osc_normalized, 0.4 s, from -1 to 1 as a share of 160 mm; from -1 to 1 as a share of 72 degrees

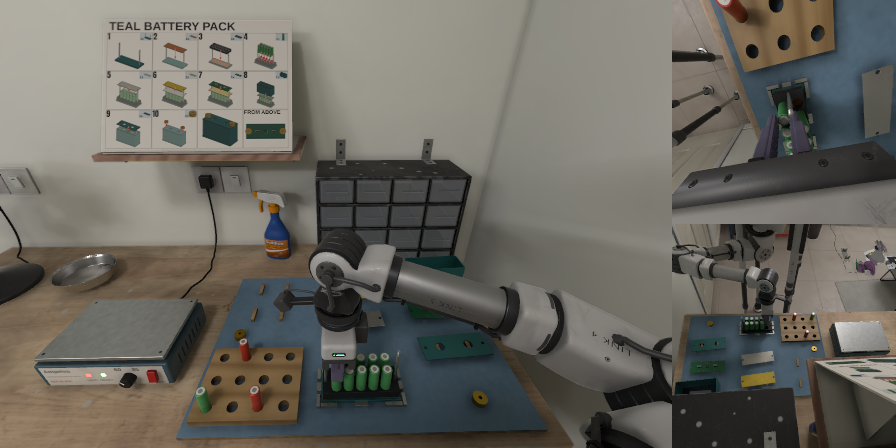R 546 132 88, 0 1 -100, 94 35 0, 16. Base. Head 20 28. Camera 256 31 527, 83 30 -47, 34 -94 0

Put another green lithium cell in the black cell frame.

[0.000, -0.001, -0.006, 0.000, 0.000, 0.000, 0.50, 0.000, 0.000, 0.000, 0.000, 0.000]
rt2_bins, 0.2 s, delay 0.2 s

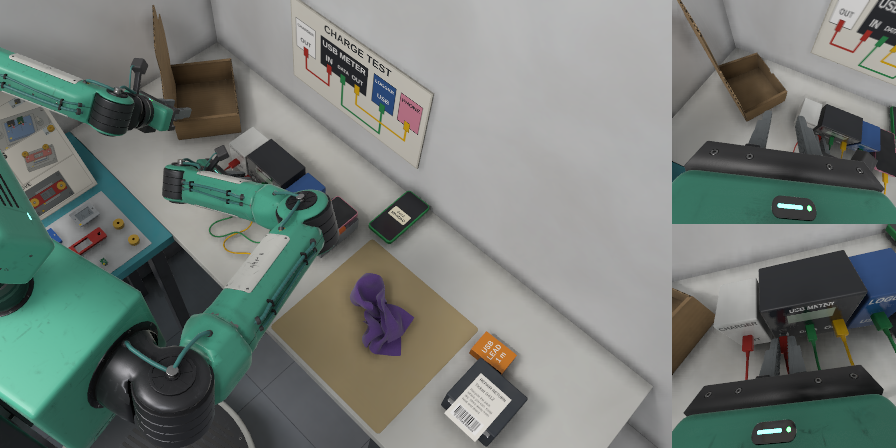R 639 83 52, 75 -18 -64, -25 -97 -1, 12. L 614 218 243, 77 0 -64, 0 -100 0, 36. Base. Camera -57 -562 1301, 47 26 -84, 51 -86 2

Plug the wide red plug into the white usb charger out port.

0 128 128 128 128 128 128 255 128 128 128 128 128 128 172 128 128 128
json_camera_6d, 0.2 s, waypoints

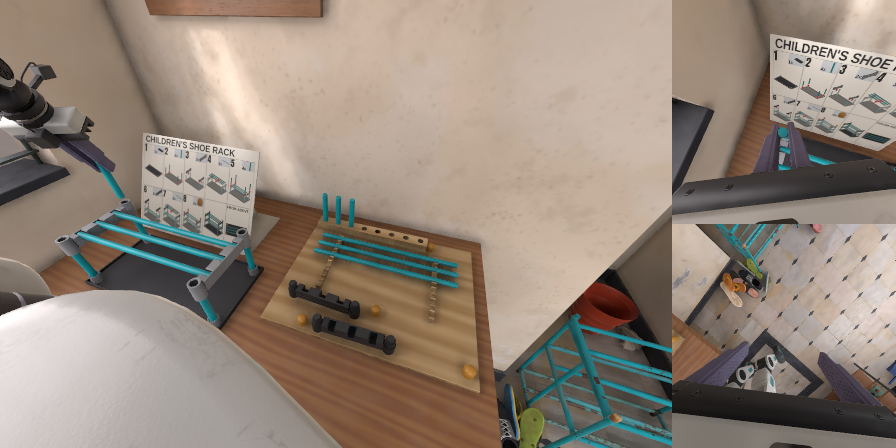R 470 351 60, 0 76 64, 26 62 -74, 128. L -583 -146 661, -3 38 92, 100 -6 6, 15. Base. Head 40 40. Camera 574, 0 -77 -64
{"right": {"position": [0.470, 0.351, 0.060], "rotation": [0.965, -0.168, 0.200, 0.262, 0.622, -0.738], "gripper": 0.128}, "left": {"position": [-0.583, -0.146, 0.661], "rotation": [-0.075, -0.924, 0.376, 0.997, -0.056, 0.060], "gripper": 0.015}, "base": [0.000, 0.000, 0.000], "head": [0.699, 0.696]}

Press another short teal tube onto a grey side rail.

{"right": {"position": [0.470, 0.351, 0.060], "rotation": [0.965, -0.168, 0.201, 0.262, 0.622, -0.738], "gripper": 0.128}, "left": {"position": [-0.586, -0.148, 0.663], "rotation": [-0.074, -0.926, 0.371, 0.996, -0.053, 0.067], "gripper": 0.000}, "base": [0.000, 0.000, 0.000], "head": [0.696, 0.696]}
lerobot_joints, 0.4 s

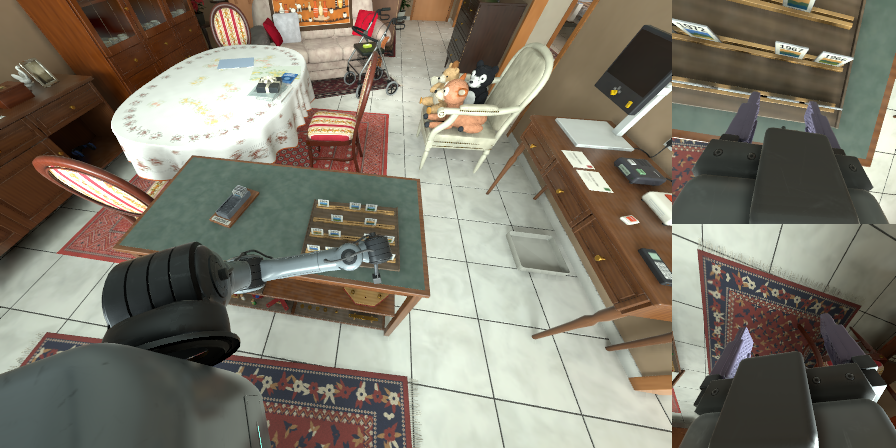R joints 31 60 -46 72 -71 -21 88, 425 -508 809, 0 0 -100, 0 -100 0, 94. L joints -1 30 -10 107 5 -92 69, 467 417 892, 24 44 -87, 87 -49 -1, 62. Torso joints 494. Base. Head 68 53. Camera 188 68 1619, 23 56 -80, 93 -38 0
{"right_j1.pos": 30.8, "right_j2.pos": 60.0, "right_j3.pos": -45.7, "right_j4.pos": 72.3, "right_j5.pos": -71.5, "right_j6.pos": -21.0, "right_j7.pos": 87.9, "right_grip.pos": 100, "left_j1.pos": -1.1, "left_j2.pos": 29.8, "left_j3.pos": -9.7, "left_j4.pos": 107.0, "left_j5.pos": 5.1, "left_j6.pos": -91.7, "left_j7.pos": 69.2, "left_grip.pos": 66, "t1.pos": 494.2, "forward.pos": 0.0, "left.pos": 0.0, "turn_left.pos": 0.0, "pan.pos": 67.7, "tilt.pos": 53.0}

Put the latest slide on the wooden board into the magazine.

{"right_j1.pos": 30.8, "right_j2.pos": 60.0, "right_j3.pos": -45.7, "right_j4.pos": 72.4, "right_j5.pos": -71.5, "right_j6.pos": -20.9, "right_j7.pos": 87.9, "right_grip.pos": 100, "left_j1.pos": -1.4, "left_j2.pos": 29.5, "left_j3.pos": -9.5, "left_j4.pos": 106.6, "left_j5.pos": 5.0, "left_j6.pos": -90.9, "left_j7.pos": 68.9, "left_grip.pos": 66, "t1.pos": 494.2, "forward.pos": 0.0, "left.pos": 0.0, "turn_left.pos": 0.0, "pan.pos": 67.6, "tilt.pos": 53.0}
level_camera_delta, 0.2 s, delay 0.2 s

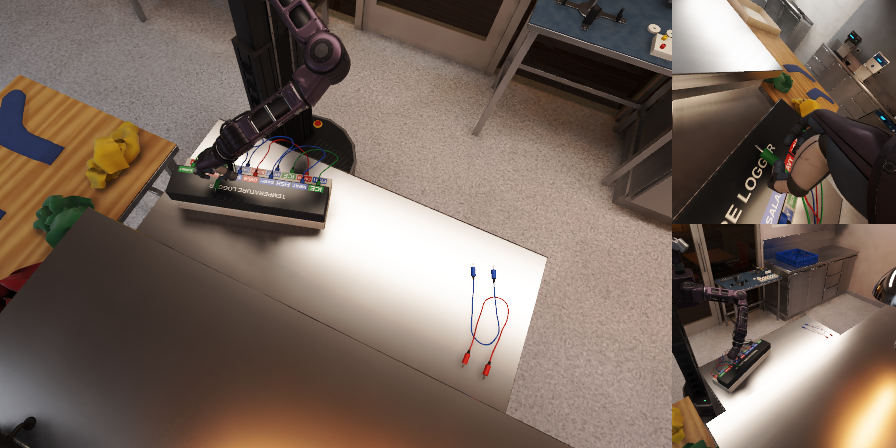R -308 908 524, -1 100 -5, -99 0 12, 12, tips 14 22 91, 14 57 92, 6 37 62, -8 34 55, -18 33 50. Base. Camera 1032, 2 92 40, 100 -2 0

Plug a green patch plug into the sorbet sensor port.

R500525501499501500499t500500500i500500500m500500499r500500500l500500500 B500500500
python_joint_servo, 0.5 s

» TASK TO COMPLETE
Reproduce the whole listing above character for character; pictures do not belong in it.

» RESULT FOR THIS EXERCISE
osc_normalized, 0.4 s, from -1 to 1 as a share of 160 mm; from -1 to 1 as a share of 72 degrees

R 546 132 88, 0 1 -100, 94 35 0, 16. Base. Head 20 28. Camera 256 31 527, 83 30 -47, 34 -94 0

Put another green lithium cell in the black cell frame.

[0.000, -0.001, -0.006, 0.000, 0.000, 0.000, 0.50, 0.000, 0.000, 0.000, 0.000, 0.000]
rt2_bins, 0.2 s, delay 0.2 s

R 639 83 52, 75 -18 -64, -25 -97 -1, 12. L 614 218 243, 77 0 -64, 0 -100 0, 36. Base. Camera -57 -562 1301, 47 26 -84, 51 -86 2

Plug the wide red plug into the white usb charger out port.

0 128 128 128 128 128 128 255 128 128 128 128 128 128 172 128 128 128
json_camera_6d, 0.2 s, waypoints

R 470 351 60, 0 76 64, 26 62 -74, 128. L -583 -146 661, -3 38 92, 100 -6 6, 15. Base. Head 40 40. Camera 574, 0 -77 -64
{"right": {"position": [0.470, 0.351, 0.060], "rotation": [0.965, -0.168, 0.200, 0.262, 0.622, -0.738], "gripper": 0.128}, "left": {"position": [-0.583, -0.146, 0.661], "rotation": [-0.075, -0.924, 0.376, 0.997, -0.056, 0.060], "gripper": 0.015}, "base": [0.000, 0.000, 0.000], "head": [0.699, 0.696]}

Press another short teal tube onto a grey side rail.

{"right": {"position": [0.470, 0.351, 0.060], "rotation": [0.965, -0.168, 0.201, 0.262, 0.622, -0.738], "gripper": 0.128}, "left": {"position": [-0.586, -0.148, 0.663], "rotation": [-0.074, -0.926, 0.371, 0.996, -0.053, 0.067], "gripper": 0.000}, "base": [0.000, 0.000, 0.000], "head": [0.696, 0.696]}
lerobot_joints, 0.4 s

R joints 31 60 -46 72 -71 -21 88, 425 -508 809, 0 0 -100, 0 -100 0, 94. L joints -1 30 -10 107 5 -92 69, 467 417 892, 24 44 -87, 87 -49 -1, 62. Torso joints 494. Base. Head 68 53. Camera 188 68 1619, 23 56 -80, 93 -38 0
{"right_j1.pos": 30.8, "right_j2.pos": 60.0, "right_j3.pos": -45.7, "right_j4.pos": 72.3, "right_j5.pos": -71.5, "right_j6.pos": -21.0, "right_j7.pos": 87.9, "right_grip.pos": 100, "left_j1.pos": -1.1, "left_j2.pos": 29.8, "left_j3.pos": -9.7, "left_j4.pos": 107.0, "left_j5.pos": 5.1, "left_j6.pos": -91.7, "left_j7.pos": 69.2, "left_grip.pos": 66, "t1.pos": 494.2, "forward.pos": 0.0, "left.pos": 0.0, "turn_left.pos": 0.0, "pan.pos": 67.7, "tilt.pos": 53.0}

Put the latest slide on the wooden board into the magazine.

{"right_j1.pos": 30.8, "right_j2.pos": 60.0, "right_j3.pos": -45.7, "right_j4.pos": 72.4, "right_j5.pos": -71.5, "right_j6.pos": -20.9, "right_j7.pos": 87.9, "right_grip.pos": 100, "left_j1.pos": -1.4, "left_j2.pos": 29.5, "left_j3.pos": -9.5, "left_j4.pos": 106.6, "left_j5.pos": 5.0, "left_j6.pos": -90.9, "left_j7.pos": 68.9, "left_grip.pos": 66, "t1.pos": 494.2, "forward.pos": 0.0, "left.pos": 0.0, "turn_left.pos": 0.0, "pan.pos": 67.6, "tilt.pos": 53.0}
level_camera_delta, 0.2 s, delay 0.2 s

R -308 908 524, -1 100 -5, -99 0 12, 12, tips 14 22 91, 14 57 92, 6 37 62, -8 34 55, -18 33 50. Base. Camera 1032, 2 92 40, 100 -2 0

Plug a green patch plug into the sorbet sensor port.

R500525501499501500499t500500500i500500500m500500499r500500500l500500500 B500500500
python_joint_servo, 0.5 s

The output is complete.